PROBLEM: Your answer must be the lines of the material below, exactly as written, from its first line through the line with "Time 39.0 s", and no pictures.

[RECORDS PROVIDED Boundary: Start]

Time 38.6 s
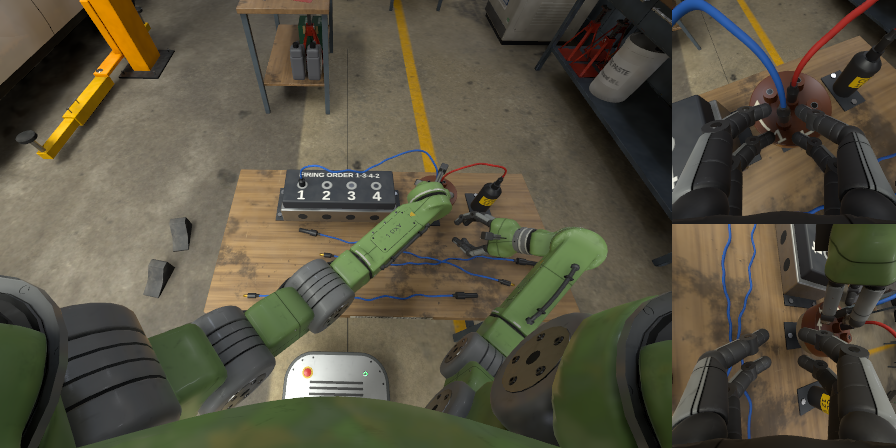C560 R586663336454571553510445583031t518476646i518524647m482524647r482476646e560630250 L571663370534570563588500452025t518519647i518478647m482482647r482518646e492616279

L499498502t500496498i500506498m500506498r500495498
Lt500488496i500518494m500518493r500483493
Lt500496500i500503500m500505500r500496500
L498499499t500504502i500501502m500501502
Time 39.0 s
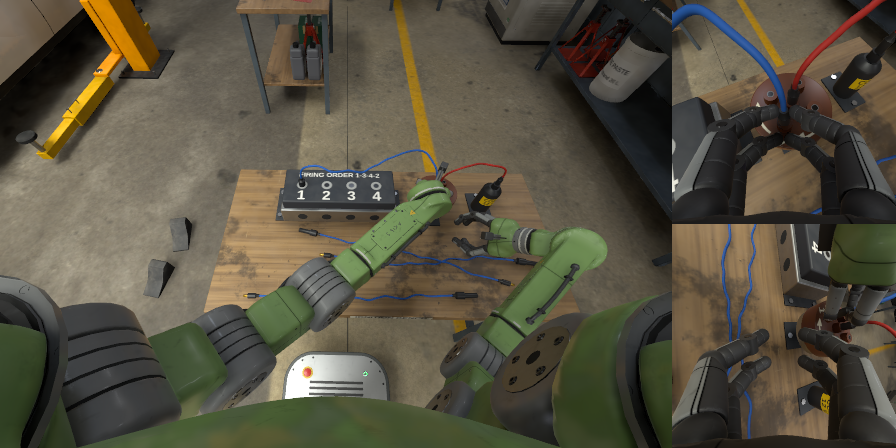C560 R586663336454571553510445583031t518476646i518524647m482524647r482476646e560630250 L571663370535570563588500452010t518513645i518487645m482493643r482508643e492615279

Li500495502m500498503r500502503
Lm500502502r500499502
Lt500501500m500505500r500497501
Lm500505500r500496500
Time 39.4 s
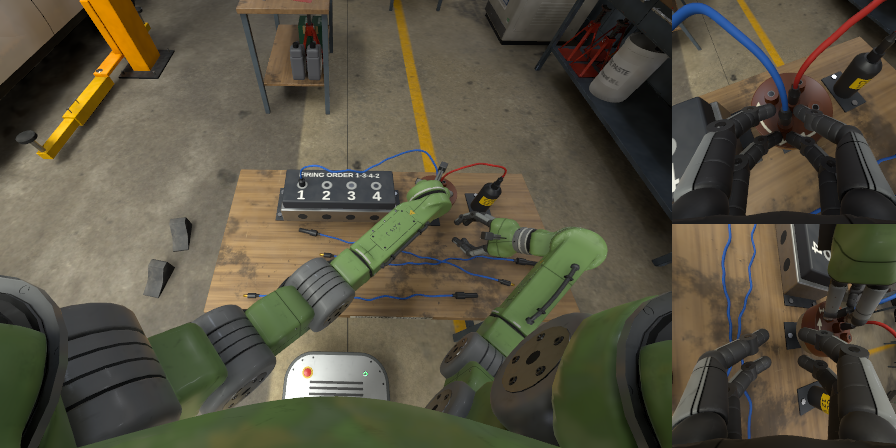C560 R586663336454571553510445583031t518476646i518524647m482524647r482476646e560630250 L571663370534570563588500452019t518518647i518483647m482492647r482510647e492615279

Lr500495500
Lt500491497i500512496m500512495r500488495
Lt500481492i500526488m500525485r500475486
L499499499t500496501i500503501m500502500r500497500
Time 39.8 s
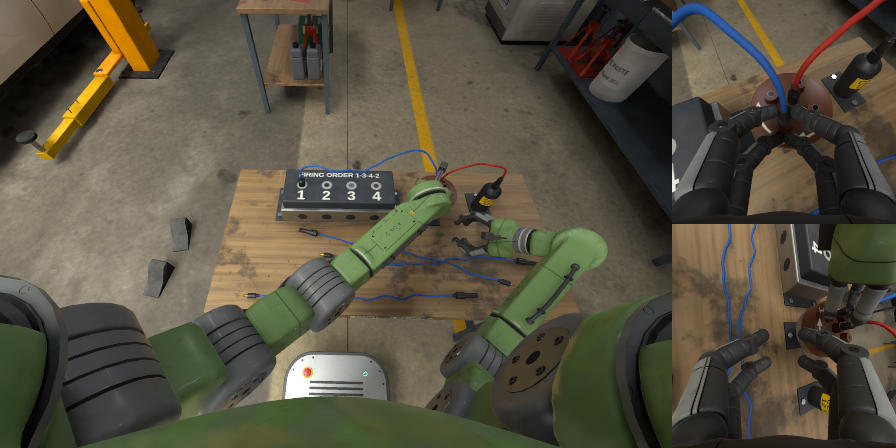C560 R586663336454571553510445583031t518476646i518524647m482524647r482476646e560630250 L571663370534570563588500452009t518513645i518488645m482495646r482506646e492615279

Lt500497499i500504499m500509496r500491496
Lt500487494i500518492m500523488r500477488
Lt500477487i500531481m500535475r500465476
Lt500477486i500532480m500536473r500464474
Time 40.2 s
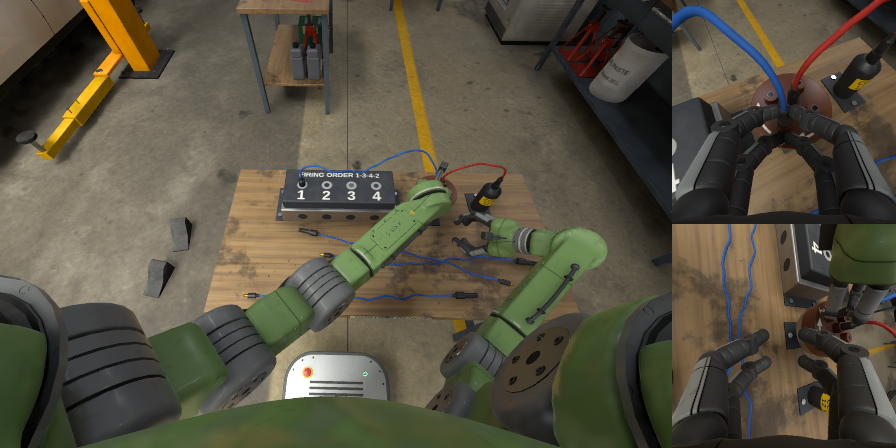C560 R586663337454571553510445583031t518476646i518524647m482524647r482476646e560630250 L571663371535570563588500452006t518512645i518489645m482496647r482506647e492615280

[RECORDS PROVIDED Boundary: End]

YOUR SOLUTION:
Time 38.6 s
C560 R586663336454571553510445583031t518476646i518524647m482524647r482476646e560630250 L571663370534570563588500452025t518519647i518478647m482482647r482518646e492616279

L499498502t500496498i500506498m500506498r500495498
Lt500488496i500518494m500518493r500483493
Lt500496500i500503500m500505500r500496500
L498499499t500504502i500501502m500501502
Time 39.0 s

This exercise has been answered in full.